Estórias em Vão [2007]Ficção

A Decisão – Parte Zero [antes da tomada desta]

– Então boa viagem, meu, e cuidado com as gregas! – disse-me Ricardo, enquanto se despedia de mim no aeroporto. Eu tinha “aca­bado de acabar” o curso de Engenharia Civil e ia agora passar umas semanas na Grécia, tinha ganho a viagem e os bilhetes como prémio do projecto mais futurista, num desafio levado a cabo pela univer­sidade.
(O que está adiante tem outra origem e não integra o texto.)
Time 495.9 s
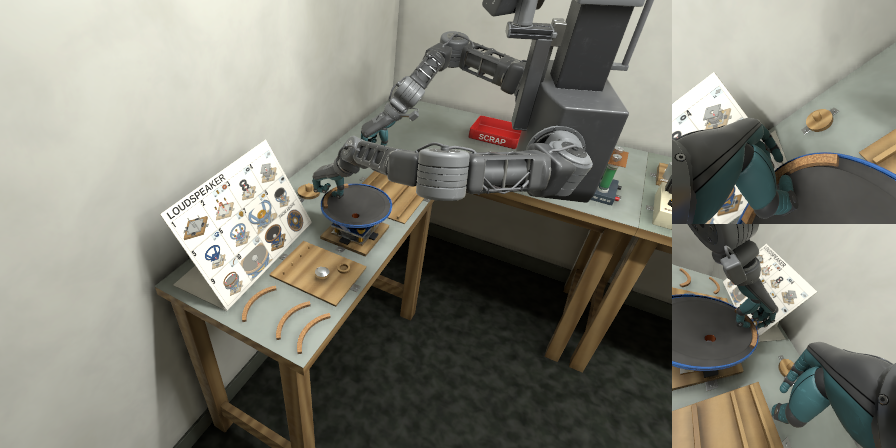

– Obrigado, e livrem-se de fazer aquela orgia sem mim! – res­pondi, com um sorriso, afastando-me. No aeroporto estavam An­dré, Bruno, Ricardo e suas respectivas namoradas, Andreia, Filipa e Mariana. Sem namorado estava Graça, cujo namorado ia de viagem para o estrangeiro nesse dia (sim, era eu) e Paulo, que tinha acaba­do uma relação fazia quinze dias. Tinha dito isto das orgias porque desde sempre brincamos com o facto de sermos um grupo de casais, dizendo que deveríamos fazer uma orgia todos juntos. Contudo, em algumas vezes pareceu-me que havia pessoas que me pareciam querer mesmo. Mas claro, era só impressão minha. Estava a ser estúpido, injusto e ingrato.

Porquê ingrato?

Houve uma altura na minha VIDA em que estava na merda… Completamente arrasado com uma série de desilusões, já tinha per­dido a esperança para quase tudo, limitava-me a existir, viver era impossível para mim. Foi então que conheci Graça, num dia em que insistiu em tomar café comigo. Eventualmente a relação foi crescendo e começamos a namorar. Apresentou-me os seus amigos, que meus se tornaram também. Com uma cumplicidade enorme e dispostos a 66

darem sempre tudo o que o outro necessita, rapidamente me inseri naquele grupo coeso e divertido. Conheciam-se todos faziam muitos anos, tinham feito a universidade juntos, mas esforçavam-se para não me fazer sentir que “tinha vindo depois”.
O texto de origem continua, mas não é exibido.